Витковский и в самом деле не собирался лгать или уклоняться, он хотел, собирался рассказать все, что знал. Хотел и не смог рассказать незнакомому человеку, которому по службе требовалось коснуться того, чего сам он не мог касаться без боли и стыда. Им овладели апатия и усталость. Разговор выдохся, и Мазин понял, что оживить его искусственно не удастся.
И когда внизу хлопнула дверца и вспыхнул красный огонек уходящей машины, Витковский задернул штору и опустился в кресло. На проигрывателе все еще крутилась замолчавшая пластинка. Было тихо. Спали соседи, замерла после дождя улица. Впервые за много лет Станислав Андреевич думал не о больных, не о прошедших и предстоящих операциях. Он понимал, что поступил глупо, но нелегко, слишком трудно оказалось ему приоткрыть перед посторонним дверь в прошлое, в пережитое…
В отличие от Лехи Мухина жизнь Станислава начиналась в завидной обстановке благополучия.

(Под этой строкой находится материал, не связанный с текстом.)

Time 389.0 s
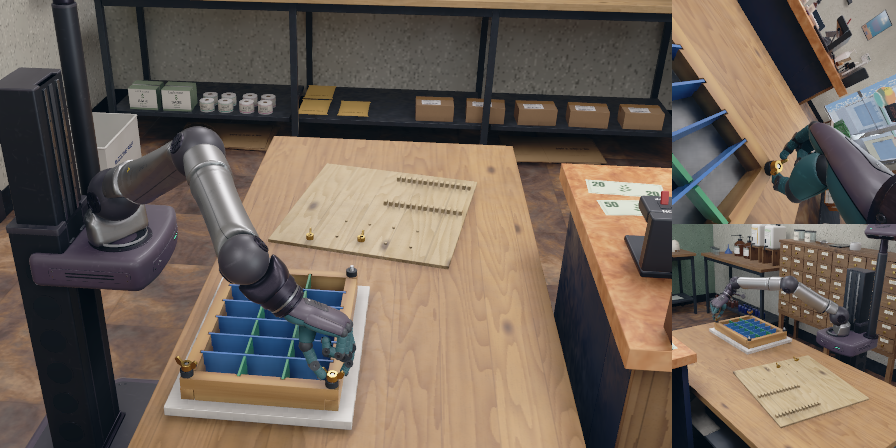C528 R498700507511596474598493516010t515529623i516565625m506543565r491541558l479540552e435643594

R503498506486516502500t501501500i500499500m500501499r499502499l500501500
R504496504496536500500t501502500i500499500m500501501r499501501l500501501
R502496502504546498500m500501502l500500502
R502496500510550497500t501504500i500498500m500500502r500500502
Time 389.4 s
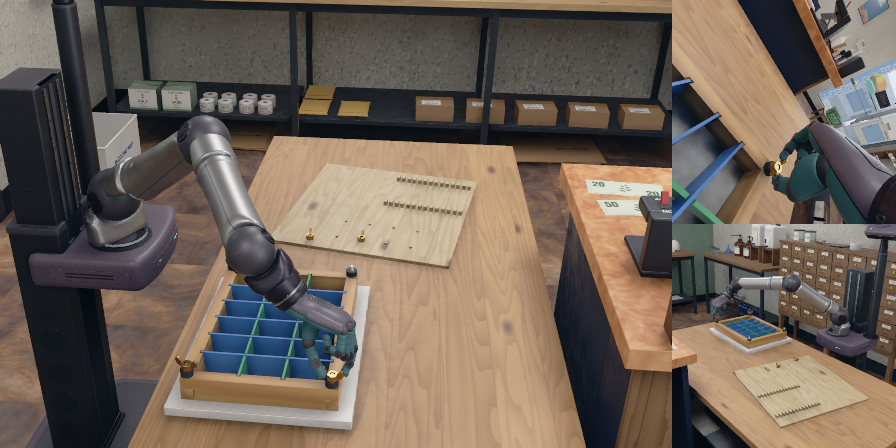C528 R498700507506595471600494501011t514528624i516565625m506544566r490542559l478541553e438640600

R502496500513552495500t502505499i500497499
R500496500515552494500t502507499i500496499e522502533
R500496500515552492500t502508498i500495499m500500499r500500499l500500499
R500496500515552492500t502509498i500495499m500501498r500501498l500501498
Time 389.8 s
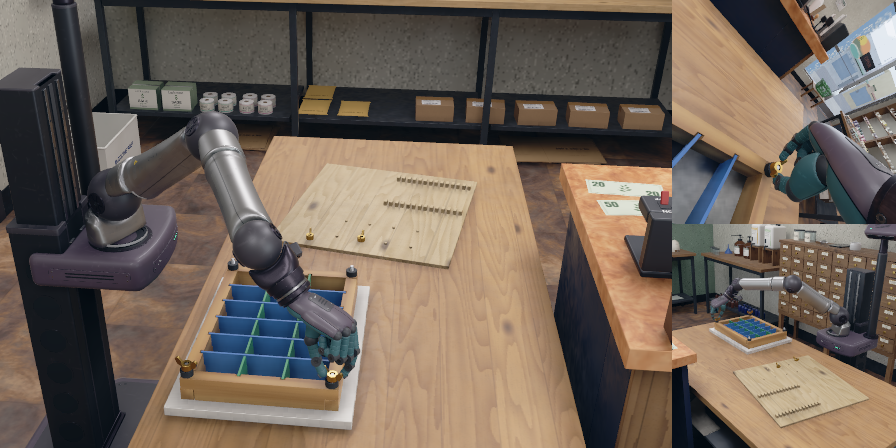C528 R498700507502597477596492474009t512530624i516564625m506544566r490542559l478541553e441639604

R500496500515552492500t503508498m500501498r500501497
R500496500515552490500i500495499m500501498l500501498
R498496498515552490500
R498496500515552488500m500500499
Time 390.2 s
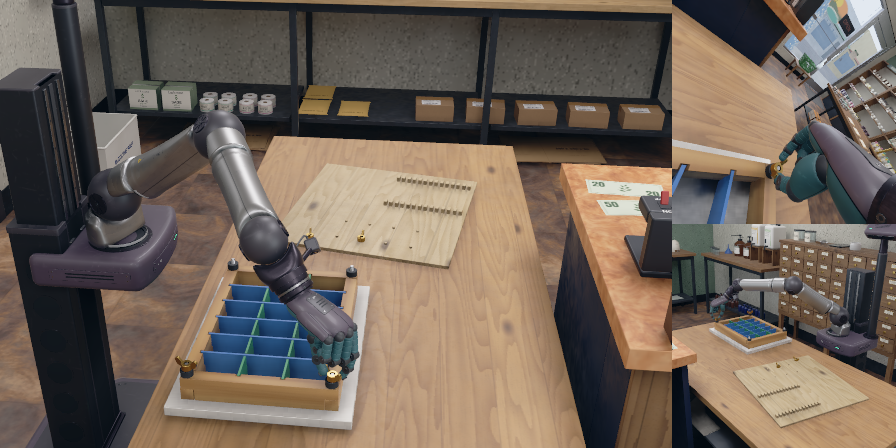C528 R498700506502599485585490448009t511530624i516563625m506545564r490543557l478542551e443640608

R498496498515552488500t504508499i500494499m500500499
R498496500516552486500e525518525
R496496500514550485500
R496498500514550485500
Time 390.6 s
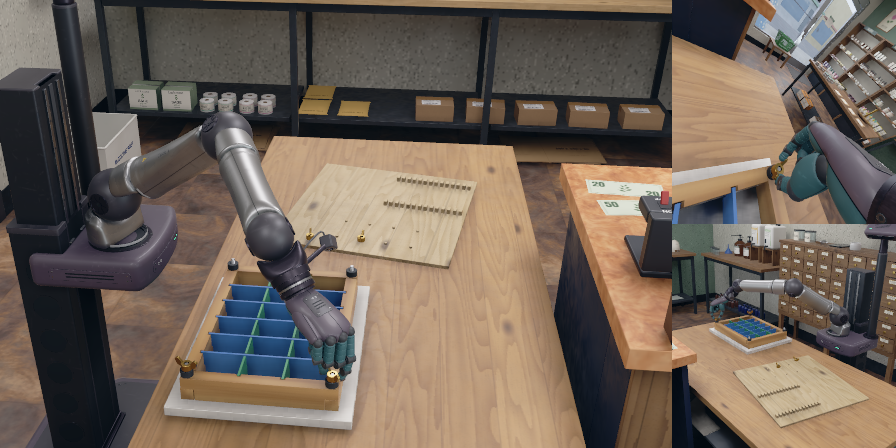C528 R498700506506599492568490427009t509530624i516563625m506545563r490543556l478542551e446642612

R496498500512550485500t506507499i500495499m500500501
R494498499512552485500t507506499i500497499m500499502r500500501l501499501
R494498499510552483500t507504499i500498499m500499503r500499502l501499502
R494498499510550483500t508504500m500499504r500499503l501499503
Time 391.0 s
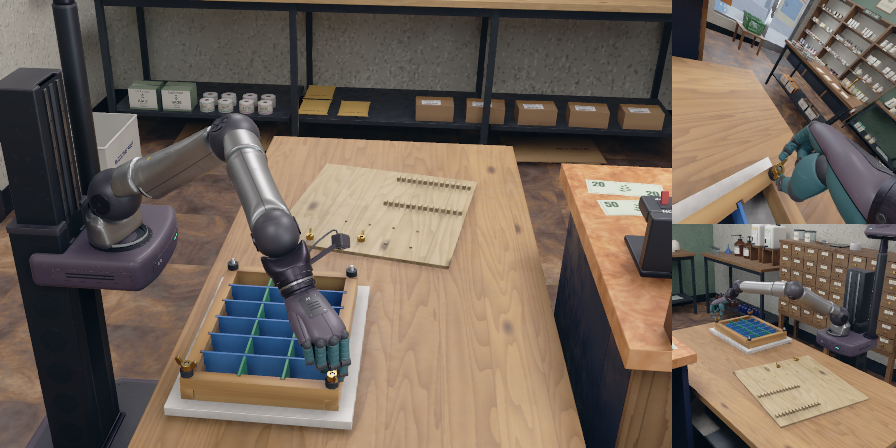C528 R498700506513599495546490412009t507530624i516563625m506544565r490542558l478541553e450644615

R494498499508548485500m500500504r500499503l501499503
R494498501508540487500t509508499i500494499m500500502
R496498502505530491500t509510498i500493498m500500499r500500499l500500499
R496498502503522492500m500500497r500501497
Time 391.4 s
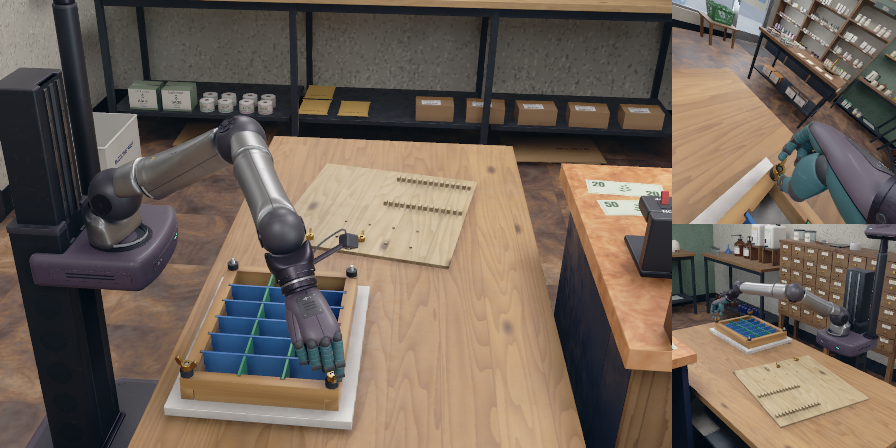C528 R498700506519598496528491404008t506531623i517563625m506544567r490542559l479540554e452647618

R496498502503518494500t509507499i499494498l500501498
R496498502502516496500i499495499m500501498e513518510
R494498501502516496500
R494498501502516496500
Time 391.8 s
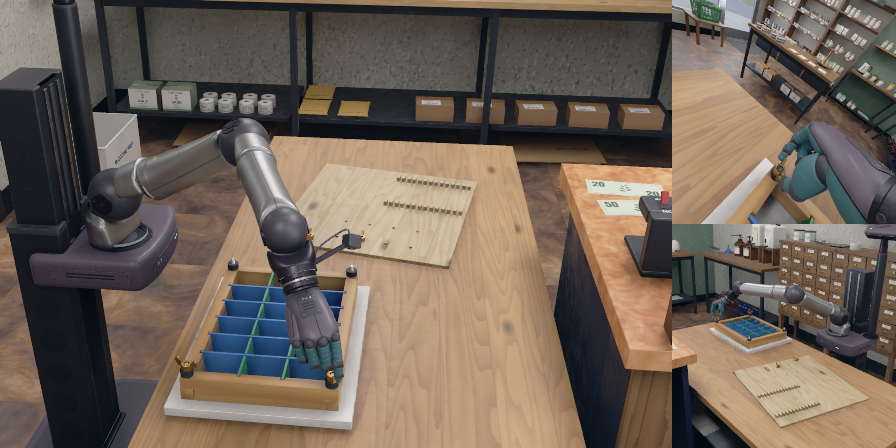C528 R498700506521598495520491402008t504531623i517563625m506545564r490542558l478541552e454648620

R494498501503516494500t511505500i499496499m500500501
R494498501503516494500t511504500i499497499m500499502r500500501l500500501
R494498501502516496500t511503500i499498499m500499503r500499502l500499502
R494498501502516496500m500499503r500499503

Отец его был человеком рационалистичным и женился не раньше, чем обеспечил устойчивое положение разумеется, устойчивое относительно, в рамках возможной для тридцатых годов устойчивости. Но он его добился. Общественно-политическое кредо инженера Витковского было простым: окончив Политехнический имени императора Петра Великого институт до революции, революцию он признал не душой, но разумом, однако признав, обязал себя раз и навсегда служить верно и с достоинством. Поэтому Витковский держался в стороне от коллег, склонных к конфликтам с советской властью, и держался успешно. Избежал известных трагических потрясений и заслуженно пользовался упомянутым относительно устойчивым положением.